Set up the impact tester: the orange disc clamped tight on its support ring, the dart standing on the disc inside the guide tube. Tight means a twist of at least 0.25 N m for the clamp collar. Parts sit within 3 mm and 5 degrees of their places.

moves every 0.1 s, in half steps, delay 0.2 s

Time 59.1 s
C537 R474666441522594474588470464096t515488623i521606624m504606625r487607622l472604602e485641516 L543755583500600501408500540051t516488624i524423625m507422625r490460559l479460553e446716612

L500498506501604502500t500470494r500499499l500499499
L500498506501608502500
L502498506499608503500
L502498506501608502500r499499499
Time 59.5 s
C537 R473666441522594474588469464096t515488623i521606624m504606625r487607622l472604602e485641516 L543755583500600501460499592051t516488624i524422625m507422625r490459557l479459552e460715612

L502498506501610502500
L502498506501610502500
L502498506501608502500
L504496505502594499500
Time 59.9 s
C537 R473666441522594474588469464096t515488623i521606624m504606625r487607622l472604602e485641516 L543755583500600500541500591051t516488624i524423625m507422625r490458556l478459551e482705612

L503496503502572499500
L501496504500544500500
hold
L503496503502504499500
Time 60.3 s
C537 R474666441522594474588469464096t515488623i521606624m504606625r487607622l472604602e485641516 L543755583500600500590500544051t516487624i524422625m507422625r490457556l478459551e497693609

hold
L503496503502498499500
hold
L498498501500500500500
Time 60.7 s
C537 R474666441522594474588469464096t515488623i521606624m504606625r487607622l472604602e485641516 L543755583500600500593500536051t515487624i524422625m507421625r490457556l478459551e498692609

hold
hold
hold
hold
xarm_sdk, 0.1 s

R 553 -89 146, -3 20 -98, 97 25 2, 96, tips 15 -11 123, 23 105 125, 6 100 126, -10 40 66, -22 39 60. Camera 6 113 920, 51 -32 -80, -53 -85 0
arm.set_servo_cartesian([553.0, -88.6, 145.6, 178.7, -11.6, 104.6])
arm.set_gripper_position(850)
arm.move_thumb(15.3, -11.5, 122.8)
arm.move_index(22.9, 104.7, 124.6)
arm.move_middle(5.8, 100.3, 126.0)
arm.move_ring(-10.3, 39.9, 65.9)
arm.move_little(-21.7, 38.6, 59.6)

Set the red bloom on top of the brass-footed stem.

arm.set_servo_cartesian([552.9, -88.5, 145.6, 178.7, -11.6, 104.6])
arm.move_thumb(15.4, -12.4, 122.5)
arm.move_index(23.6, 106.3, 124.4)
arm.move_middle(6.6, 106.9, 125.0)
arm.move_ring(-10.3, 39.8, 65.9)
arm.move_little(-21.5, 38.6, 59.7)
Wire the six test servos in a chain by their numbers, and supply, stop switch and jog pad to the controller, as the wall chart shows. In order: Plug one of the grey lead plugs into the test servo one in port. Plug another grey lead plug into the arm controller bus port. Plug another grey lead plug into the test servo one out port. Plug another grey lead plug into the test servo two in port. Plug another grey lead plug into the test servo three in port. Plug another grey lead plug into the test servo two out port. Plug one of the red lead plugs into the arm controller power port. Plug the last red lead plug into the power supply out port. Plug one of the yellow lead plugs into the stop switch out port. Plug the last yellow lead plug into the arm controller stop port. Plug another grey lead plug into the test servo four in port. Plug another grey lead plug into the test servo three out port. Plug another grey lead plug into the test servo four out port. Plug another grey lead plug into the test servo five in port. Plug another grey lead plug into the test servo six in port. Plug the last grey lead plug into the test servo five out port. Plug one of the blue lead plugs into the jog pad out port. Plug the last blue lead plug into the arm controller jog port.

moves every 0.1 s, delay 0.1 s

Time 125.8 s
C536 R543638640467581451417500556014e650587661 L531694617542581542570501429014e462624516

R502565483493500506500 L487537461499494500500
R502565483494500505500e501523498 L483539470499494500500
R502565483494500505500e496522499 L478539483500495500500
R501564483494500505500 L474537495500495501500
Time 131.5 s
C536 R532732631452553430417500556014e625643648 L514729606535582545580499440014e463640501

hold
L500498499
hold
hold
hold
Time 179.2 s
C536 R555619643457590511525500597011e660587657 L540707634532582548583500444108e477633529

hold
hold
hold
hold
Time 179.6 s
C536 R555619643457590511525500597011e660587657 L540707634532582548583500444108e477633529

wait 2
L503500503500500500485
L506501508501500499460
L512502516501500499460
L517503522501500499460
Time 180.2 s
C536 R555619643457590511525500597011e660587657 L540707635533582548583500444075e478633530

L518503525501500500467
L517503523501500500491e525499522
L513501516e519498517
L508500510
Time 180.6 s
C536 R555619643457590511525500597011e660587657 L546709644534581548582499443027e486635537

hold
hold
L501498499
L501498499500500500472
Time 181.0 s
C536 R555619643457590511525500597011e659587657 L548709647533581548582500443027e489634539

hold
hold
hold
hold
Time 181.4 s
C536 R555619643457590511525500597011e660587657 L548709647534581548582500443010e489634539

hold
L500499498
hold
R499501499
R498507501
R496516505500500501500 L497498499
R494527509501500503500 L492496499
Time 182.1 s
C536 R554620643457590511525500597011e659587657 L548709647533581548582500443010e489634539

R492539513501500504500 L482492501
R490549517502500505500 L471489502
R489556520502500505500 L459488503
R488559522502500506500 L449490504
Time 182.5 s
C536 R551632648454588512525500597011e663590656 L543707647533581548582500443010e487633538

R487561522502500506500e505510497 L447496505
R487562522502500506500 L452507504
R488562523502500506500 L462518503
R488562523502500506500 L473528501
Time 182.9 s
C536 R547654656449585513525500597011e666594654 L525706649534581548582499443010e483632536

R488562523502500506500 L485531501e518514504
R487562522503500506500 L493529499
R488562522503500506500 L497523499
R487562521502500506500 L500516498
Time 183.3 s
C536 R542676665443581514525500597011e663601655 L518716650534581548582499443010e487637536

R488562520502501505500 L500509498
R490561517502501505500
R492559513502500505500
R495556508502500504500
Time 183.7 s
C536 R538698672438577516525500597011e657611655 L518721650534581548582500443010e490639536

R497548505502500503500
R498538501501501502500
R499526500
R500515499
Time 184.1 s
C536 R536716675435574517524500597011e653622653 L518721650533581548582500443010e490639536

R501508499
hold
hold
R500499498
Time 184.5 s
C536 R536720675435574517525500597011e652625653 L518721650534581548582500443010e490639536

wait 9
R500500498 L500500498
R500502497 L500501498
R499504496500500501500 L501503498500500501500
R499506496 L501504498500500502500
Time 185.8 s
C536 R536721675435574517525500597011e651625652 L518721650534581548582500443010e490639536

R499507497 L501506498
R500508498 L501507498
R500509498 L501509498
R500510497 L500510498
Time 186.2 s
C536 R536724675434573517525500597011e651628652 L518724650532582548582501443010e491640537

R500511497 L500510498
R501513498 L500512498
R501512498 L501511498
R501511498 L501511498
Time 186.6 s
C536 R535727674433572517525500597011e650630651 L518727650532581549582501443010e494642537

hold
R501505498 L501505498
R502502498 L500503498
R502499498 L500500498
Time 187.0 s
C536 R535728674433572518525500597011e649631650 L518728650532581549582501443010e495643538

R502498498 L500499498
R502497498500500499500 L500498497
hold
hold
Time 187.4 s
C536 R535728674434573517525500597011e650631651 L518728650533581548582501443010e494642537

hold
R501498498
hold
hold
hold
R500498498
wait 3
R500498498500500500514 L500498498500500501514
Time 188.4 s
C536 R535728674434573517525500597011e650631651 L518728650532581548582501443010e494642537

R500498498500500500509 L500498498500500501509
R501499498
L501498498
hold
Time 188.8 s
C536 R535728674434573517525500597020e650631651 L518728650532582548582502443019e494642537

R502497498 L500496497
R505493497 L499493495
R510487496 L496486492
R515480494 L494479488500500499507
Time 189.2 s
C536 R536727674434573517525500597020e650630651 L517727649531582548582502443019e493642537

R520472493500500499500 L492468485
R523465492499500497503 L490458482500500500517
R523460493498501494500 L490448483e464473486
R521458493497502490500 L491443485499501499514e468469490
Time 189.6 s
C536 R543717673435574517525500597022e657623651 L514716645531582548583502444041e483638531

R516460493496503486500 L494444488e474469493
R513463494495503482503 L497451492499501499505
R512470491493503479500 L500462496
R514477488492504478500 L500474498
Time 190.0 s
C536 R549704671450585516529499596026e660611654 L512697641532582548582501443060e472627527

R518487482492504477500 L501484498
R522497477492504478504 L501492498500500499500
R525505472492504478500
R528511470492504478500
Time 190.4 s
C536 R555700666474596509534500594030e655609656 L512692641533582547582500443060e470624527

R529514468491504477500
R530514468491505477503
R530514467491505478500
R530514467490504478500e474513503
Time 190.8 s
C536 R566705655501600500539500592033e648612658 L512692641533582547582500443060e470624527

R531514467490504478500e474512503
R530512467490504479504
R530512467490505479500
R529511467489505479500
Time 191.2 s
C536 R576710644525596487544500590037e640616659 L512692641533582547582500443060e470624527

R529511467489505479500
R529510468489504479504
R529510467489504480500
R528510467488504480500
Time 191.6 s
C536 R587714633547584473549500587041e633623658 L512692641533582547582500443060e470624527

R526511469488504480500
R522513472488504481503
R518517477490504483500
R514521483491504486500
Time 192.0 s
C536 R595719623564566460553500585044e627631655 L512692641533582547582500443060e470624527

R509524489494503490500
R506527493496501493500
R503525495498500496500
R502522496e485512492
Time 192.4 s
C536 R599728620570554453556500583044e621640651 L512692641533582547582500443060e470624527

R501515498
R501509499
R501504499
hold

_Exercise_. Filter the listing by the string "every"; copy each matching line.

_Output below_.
moves every 0.1 s, in half steps, delay 0.2 s
moves every 0.1 s, delay 0.1 s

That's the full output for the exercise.